Limitations & Future Work

  • The model remains error-prone in scenes with numerous visually similar distractors.
  • Queries requiring multi-step semantic reasoning (e.g., counting objects with specific attributes) are handled poorly.
  • Mask drift under persistent occlusion is only mitigated, not fundamentally resolved, by the anchor mechanism.
  • Memory constraints limit applicability to very long videos (>10 minutes).
  • Performance on fine-grained part segmentation (e.g., fingers) remains limited.
  • vs. VISA/VRS-HQ: Key-frame propagation strategies suffer from significant drift under occlusion. VIRST substantially improves robustness through TDAU's dual-memory mechanism.
  • vs. SAM2: VIRST can be viewed as a video-language extension of SAM2 — it preserves SAM2's efficient propagation mechanism while augmenting it with VLM-based semantic understanding.
  • vs.
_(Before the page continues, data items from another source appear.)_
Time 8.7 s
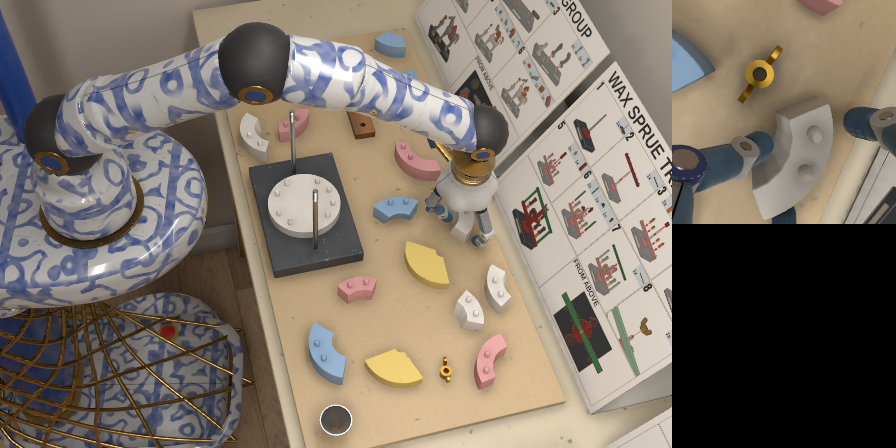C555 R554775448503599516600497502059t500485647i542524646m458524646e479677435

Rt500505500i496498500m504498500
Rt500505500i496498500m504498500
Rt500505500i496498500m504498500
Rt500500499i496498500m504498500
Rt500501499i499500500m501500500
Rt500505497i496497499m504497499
VideoGLaMM: VideoGLaMM lacks spatiotemporal fusion and shows a pronounced gap on complex motion descriptions (MeViS: 45.2 vs. 62.9).

Rating

  • Novelty: ⭐⭐⭐⭐ The two-stage STF fusion and TDAU anchor strategy reflect thoughtful design.
  • Experimental Thoroughness: ⭐⭐⭐⭐⭐ Covers 6+ RVOS benchmarks, image segmentation, detailed ablations, and efficiency analysis.
  • Writing Quality: ⭐⭐⭐⭐ Method description is clear and experiments are comprehensive.
  • Value: ⭐⭐⭐⭐⭐ Achieves substantial SOTA improvements in RVOS, open-source, and practical inference speed.